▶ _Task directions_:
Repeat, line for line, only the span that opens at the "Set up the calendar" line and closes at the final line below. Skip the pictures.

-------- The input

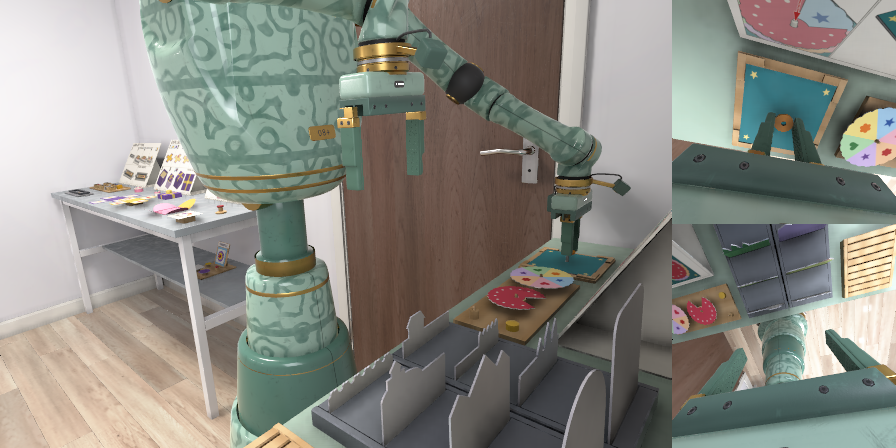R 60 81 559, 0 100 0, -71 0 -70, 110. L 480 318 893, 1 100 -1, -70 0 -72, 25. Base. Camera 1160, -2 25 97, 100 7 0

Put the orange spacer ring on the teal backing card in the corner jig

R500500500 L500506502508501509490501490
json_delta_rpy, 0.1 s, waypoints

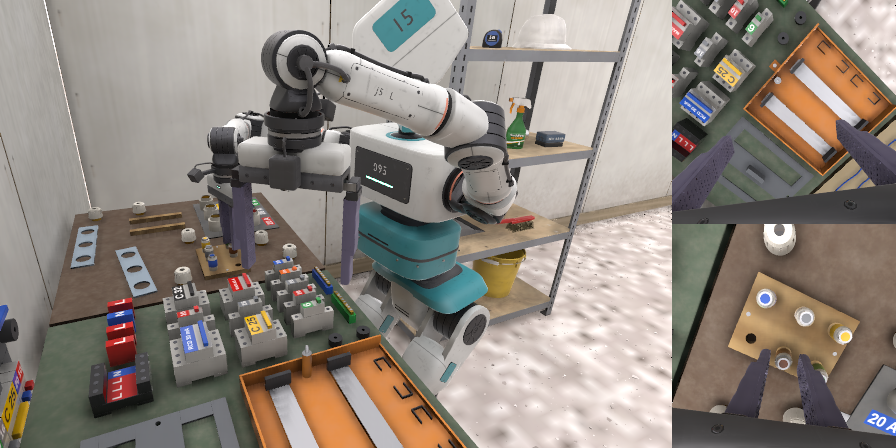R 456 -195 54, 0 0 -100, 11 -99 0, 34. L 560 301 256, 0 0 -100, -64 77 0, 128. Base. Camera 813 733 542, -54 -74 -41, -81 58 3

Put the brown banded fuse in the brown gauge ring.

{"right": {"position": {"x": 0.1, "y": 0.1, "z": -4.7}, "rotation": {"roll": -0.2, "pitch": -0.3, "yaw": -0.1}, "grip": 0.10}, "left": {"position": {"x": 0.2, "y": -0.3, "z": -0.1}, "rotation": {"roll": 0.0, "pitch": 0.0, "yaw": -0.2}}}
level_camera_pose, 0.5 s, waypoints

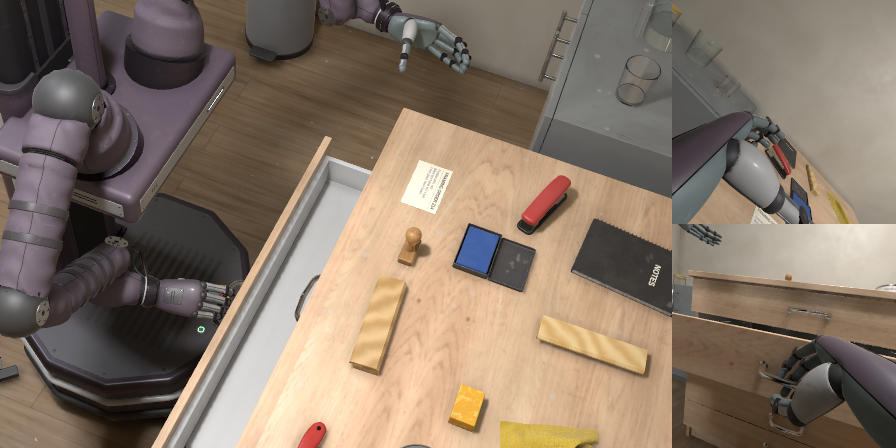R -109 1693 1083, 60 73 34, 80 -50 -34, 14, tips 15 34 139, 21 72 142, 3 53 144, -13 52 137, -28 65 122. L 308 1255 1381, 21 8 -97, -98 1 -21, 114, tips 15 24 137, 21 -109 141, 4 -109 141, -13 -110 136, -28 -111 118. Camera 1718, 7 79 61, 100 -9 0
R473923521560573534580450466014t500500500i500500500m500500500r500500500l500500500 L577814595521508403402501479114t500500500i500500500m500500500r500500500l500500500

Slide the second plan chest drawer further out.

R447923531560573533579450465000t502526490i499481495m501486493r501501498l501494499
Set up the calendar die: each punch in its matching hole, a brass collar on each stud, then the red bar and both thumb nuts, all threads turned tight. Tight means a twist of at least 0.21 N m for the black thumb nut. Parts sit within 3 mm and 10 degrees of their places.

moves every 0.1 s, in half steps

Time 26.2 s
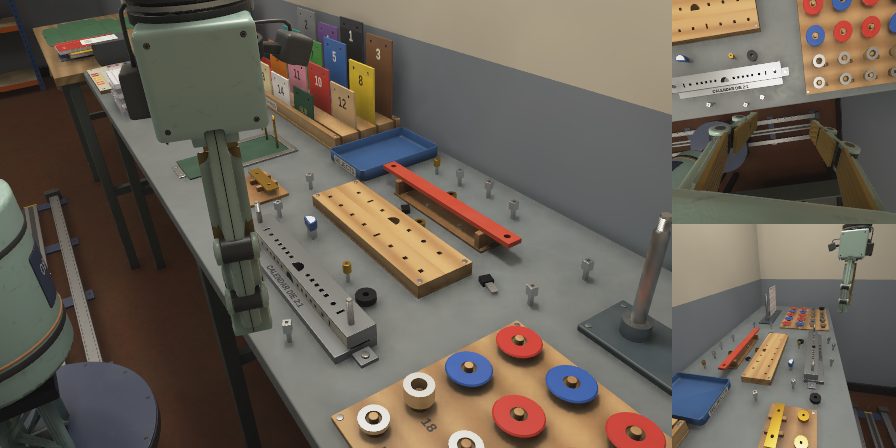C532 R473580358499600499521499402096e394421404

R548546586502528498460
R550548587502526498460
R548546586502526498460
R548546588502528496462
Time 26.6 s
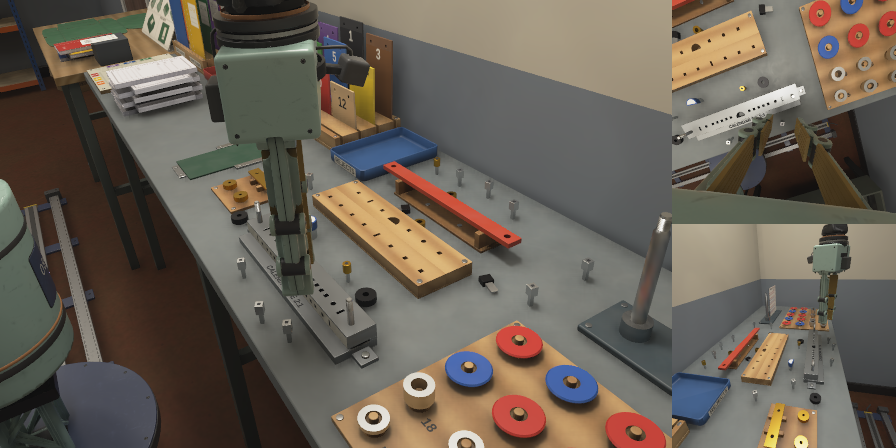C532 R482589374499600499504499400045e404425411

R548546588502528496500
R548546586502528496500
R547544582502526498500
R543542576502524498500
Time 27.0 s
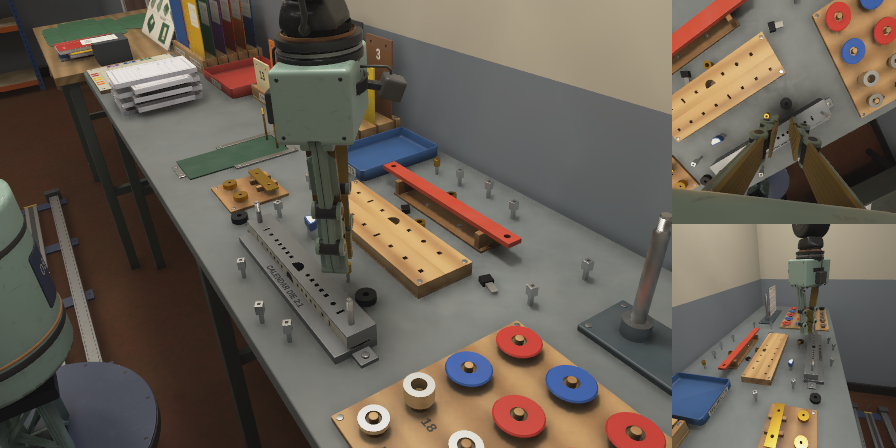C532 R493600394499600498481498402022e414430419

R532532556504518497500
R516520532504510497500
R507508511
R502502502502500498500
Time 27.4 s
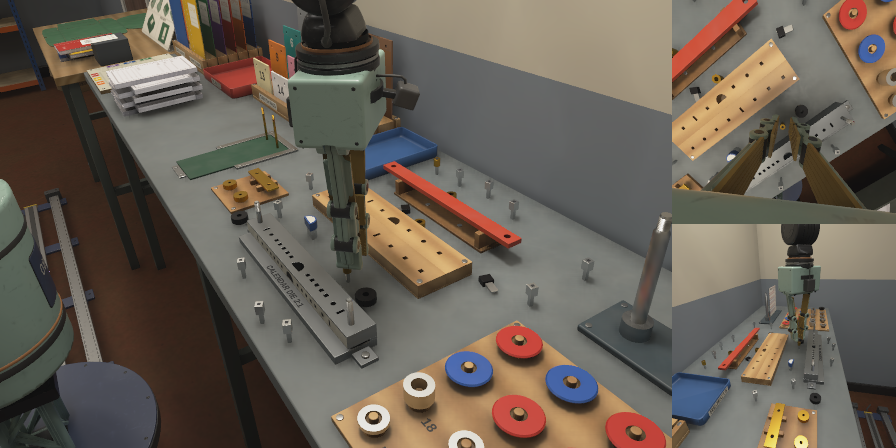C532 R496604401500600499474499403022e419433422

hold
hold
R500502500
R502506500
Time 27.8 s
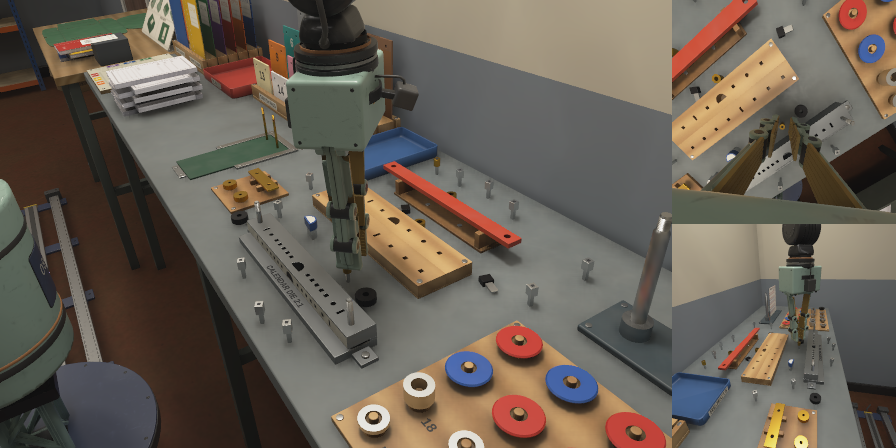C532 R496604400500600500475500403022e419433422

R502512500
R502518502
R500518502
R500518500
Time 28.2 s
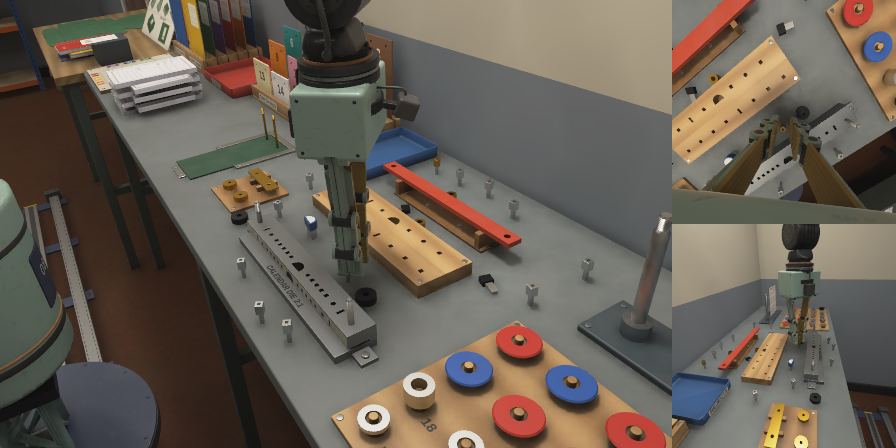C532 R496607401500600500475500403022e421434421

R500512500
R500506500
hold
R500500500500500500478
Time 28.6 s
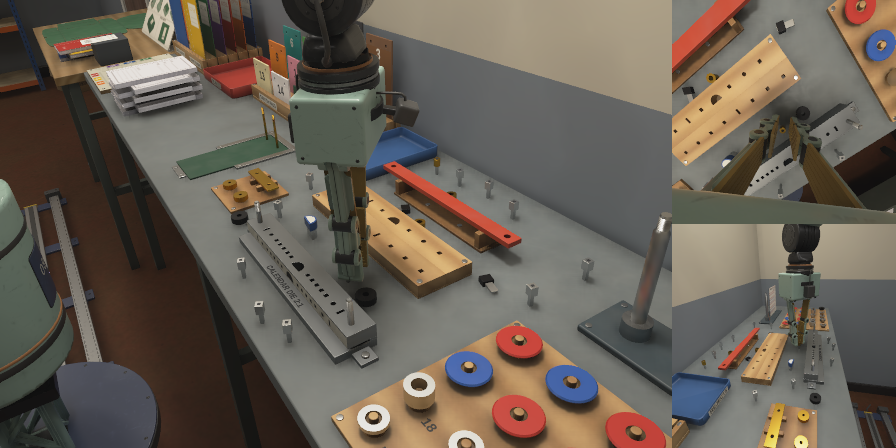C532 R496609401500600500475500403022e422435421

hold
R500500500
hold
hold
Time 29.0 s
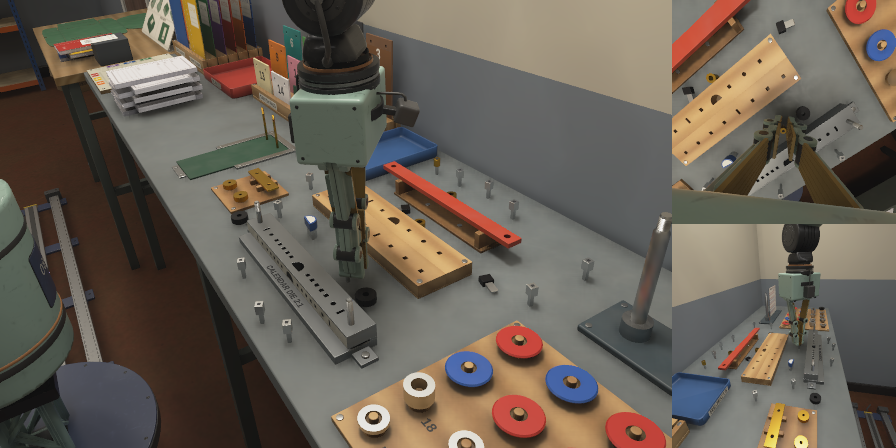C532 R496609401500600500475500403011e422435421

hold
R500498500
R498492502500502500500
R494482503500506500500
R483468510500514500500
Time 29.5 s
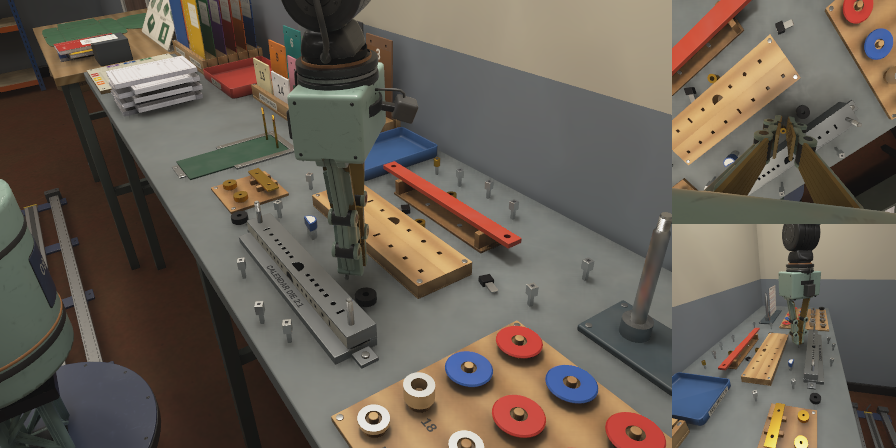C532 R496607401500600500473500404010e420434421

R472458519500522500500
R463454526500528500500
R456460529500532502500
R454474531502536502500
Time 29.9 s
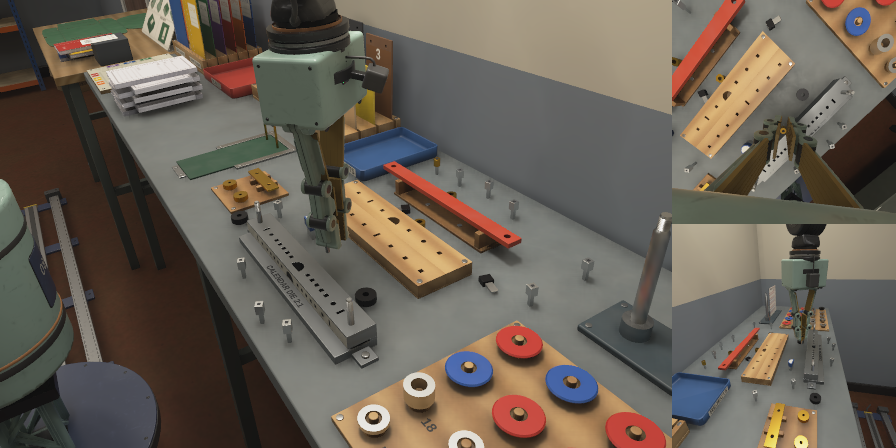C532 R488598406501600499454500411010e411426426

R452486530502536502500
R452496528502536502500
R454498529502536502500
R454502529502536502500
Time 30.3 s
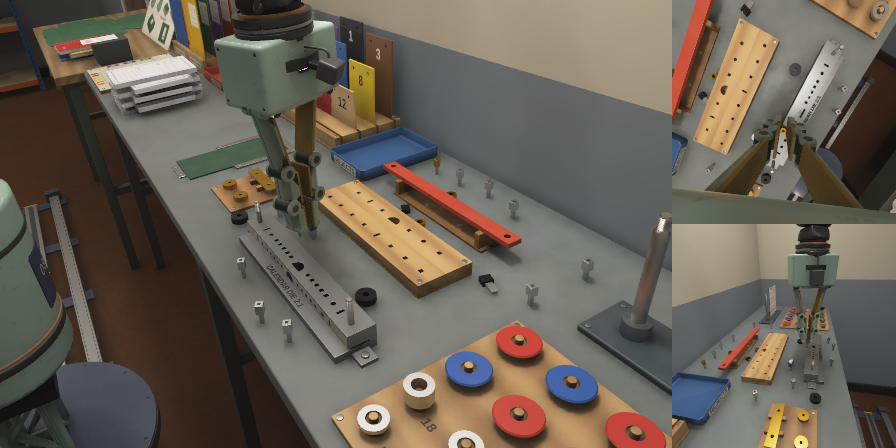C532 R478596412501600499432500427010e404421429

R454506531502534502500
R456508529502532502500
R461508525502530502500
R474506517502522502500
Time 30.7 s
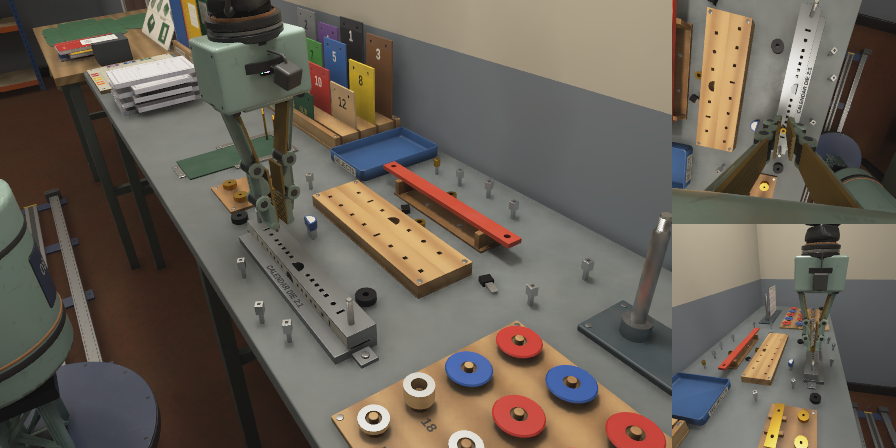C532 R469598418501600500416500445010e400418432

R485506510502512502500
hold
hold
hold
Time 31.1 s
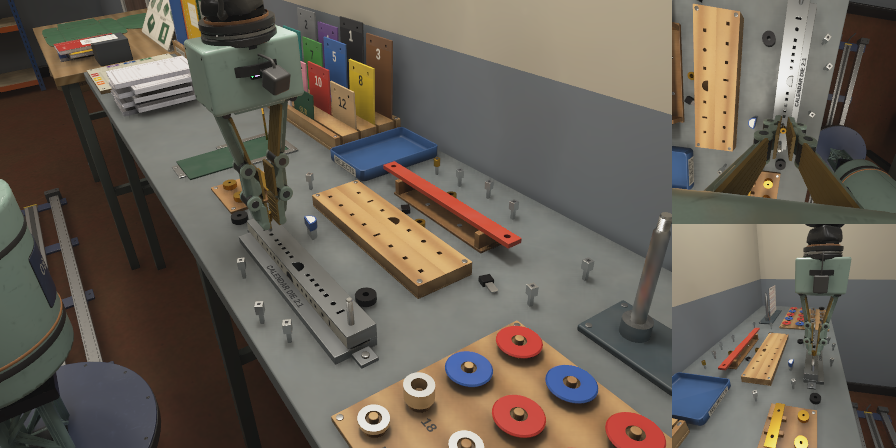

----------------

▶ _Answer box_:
Set up the calendar die: each punch in its matching hole, a brass collar on each stud, then the red bar and both thumb nuts, all threads turned tight. Tight means a twist of at least 0.21 N m for the black thumb nut. Parts sit within 3 mm and 10 degrees of their places.

moves every 0.1 s, in half steps

Time 26.2 s
C532 R473580358499600499521499402096e394421404

R548546586502528498460
R550548587502526498460
R548546586502526498460
R548546588502528496462
Time 26.6 s
C532 R482589374499600499504499400045e404425411

R548546588502528496500
R548546586502528496500
R547544582502526498500
R543542576502524498500
Time 27.0 s
C532 R493600394499600498481498402022e414430419

R532532556504518497500
R516520532504510497500
R507508511
R502502502502500498500
Time 27.4 s
C532 R496604401500600499474499403022e419433422

hold
hold
R500502500
R502506500
Time 27.8 s
C532 R496604400500600500475500403022e419433422

R502512500
R502518502
R500518502
R500518500
Time 28.2 s
C532 R496607401500600500475500403022e421434421

R500512500
R500506500
hold
R500500500500500500478
Time 28.6 s
C532 R496609401500600500475500403022e422435421

hold
R500500500
hold
hold
Time 29.0 s
C532 R496609401500600500475500403011e422435421

hold
R500498500
R498492502500502500500
R494482503500506500500
R483468510500514500500
Time 29.5 s
C532 R496607401500600500473500404010e420434421

R472458519500522500500
R463454526500528500500
R456460529500532502500
R454474531502536502500
Time 29.9 s
C532 R488598406501600499454500411010e411426426

R452486530502536502500
R452496528502536502500
R454498529502536502500
R454502529502536502500
Time 30.3 s
C532 R478596412501600499432500427010e404421429

R454506531502534502500
R456508529502532502500
R461508525502530502500
R474506517502522502500
Time 30.7 s
C532 R469598418501600500416500445010e400418432

R485506510502512502500
hold
hold
hold
Time 31.1 s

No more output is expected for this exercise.